Arg. I try to remind myself daily to breathe- to really embrace the good things in life- and BREATHE. And usually I can make it through the day without havign to coach myself (one, two, three, breathe, one, two, exhale slolwly...). But yesterday I felt like a pirate- thrown off of the plank- into the cold, dark ocean..... and I forgot to breathe before I went in....
Okay- so the pirate analogy isn't a necessarily good one but the breathing thing is true. Ysterday at work I got a call from my mom....
"She's having some....ummmm involuntary movements.... " (my mom's so cute- she can't even say the word seizure... but uses some others pretty liberally)
Luckily I am only 5 minutes from home.
Here comes "Mommy-Pirate" to save the day. We give her Diastat- first time we have ever used it..... and....... NOTHING...... just a glazed-eyed-drunken-sailor-looking-seizure-having baby.
So I call the neurologist (it only seems like twleve hours to make it through the darn automated crap)..... and end up havign to take her to the local ER.

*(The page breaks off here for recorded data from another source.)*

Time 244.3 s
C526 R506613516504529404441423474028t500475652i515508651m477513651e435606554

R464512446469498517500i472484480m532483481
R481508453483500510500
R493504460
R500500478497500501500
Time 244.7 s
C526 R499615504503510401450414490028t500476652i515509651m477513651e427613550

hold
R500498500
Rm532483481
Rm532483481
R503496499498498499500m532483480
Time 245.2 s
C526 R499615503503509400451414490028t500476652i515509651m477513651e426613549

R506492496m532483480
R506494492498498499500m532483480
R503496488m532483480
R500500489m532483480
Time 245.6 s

And in pirate terms, if the Children's Hospital in Buffalo is the ocean treasure with glittering gems and gold...... then we ended up in the supermarket puddle with a used up gum wrapper (still shiny but somehow something is missing???)
After three hours and a short conversation witht the doctor (seizures stopped about 5 minutes after being there). We are informed that the doctor's shift ended.... and he left...... What?? (Yeah, just left..... people actually FORGOT we were in the room until they walked by).

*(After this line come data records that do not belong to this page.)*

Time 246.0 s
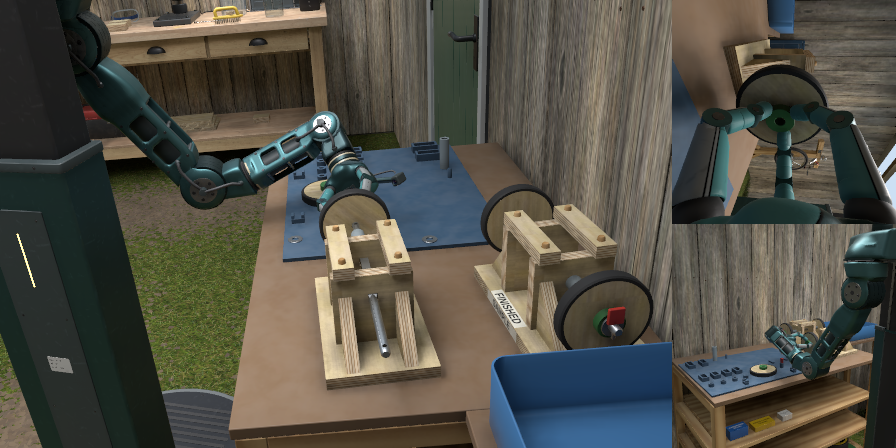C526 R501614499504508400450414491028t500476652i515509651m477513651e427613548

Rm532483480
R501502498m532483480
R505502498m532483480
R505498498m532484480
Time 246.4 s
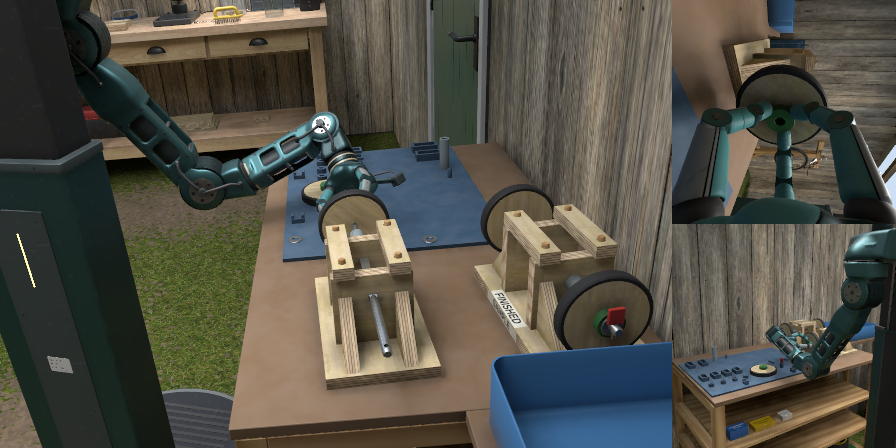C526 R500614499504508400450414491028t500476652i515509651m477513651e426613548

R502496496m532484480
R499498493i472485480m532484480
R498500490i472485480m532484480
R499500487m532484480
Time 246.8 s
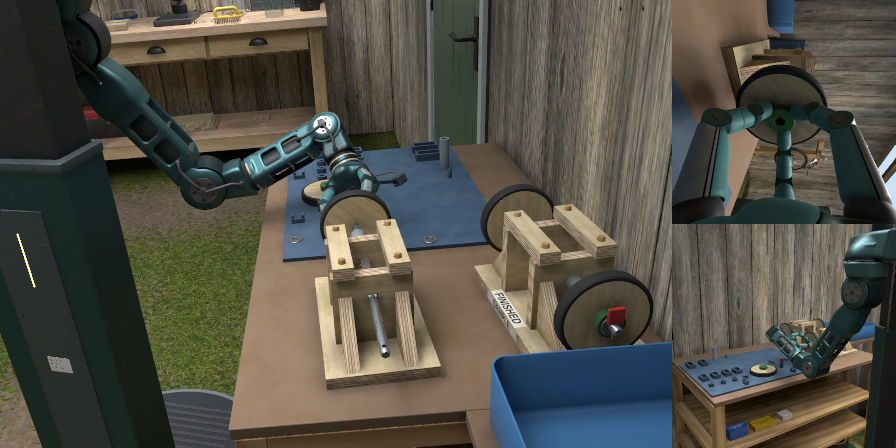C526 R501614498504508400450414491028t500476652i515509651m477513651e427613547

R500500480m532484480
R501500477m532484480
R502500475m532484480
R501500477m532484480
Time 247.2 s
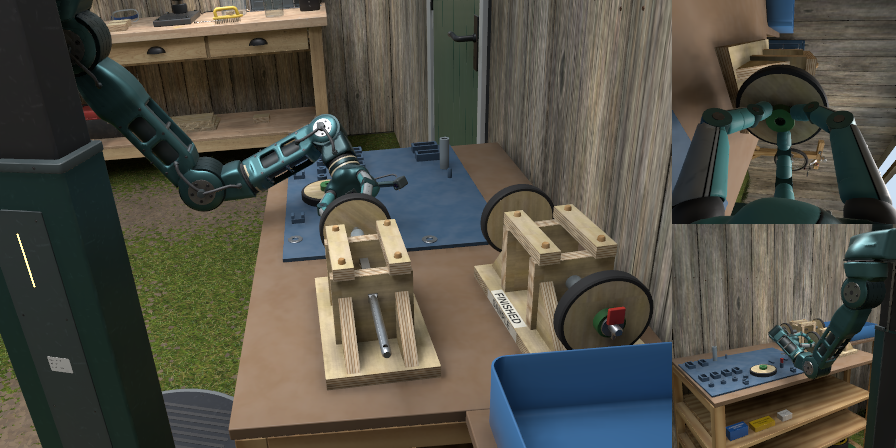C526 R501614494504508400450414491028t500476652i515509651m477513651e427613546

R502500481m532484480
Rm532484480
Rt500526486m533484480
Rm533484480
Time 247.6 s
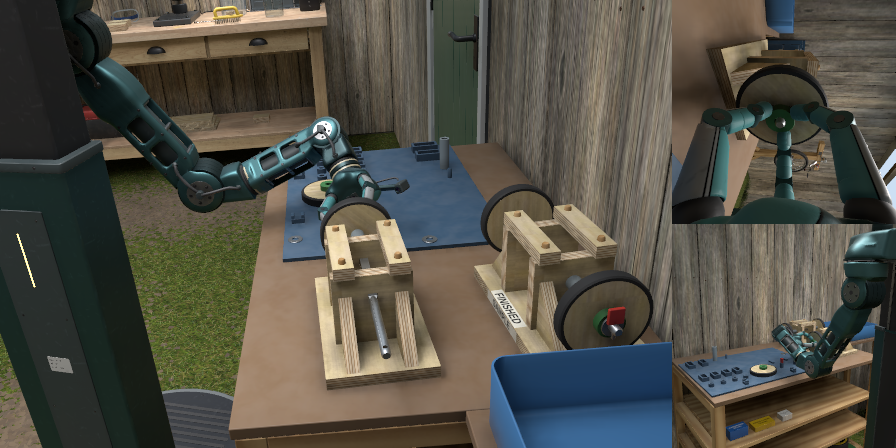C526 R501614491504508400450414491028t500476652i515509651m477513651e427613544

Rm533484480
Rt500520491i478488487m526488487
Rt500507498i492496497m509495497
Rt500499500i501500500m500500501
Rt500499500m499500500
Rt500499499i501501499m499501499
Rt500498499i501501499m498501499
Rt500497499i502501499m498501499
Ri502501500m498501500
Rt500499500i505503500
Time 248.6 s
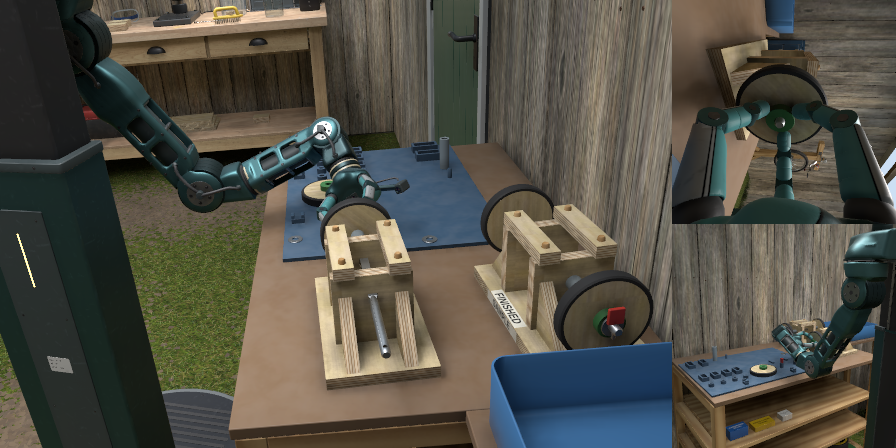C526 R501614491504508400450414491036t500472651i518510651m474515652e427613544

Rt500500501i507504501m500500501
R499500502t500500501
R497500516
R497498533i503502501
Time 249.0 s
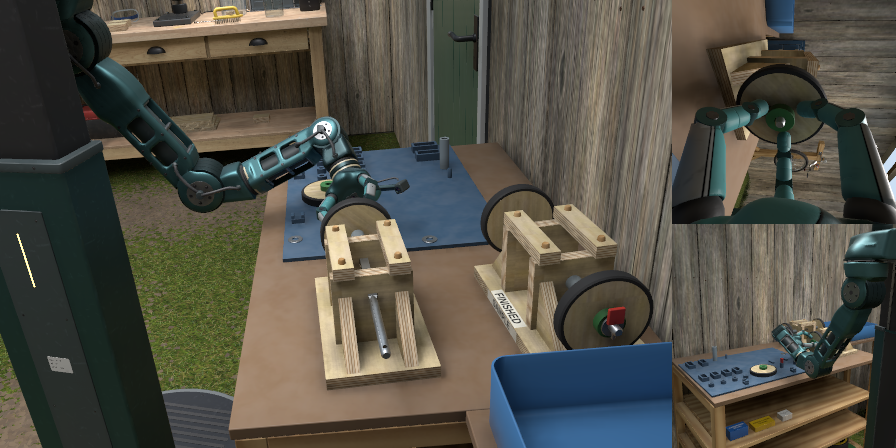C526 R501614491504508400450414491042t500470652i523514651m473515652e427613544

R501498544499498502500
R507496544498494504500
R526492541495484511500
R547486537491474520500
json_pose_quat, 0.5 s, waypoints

So after numerous calls to neurologist/pediatrician/hospital administration (yes, even I could not let that roll off like water on a duck- I am getting so assertive in my old age!) we have a "Plan Z" Which is pretty much the same as the all of the other letters of the alphabet.
Arg. Like a Pirate. Because no matter how much you are prepared for that water (Oh heck yeah, I can swim!) it doesn't prepare you for the shock of the cold- the shock of your daughter having a seizure AGAIN, the tiredness in your bones, the argusing and fighting with doctors to care, the hopelessness. Treading water..... hoping there's an island somewhere in the distance.... with beautiful tropical fruits, warm sandy beaches, and maybe a margarita...... someplace to call relief.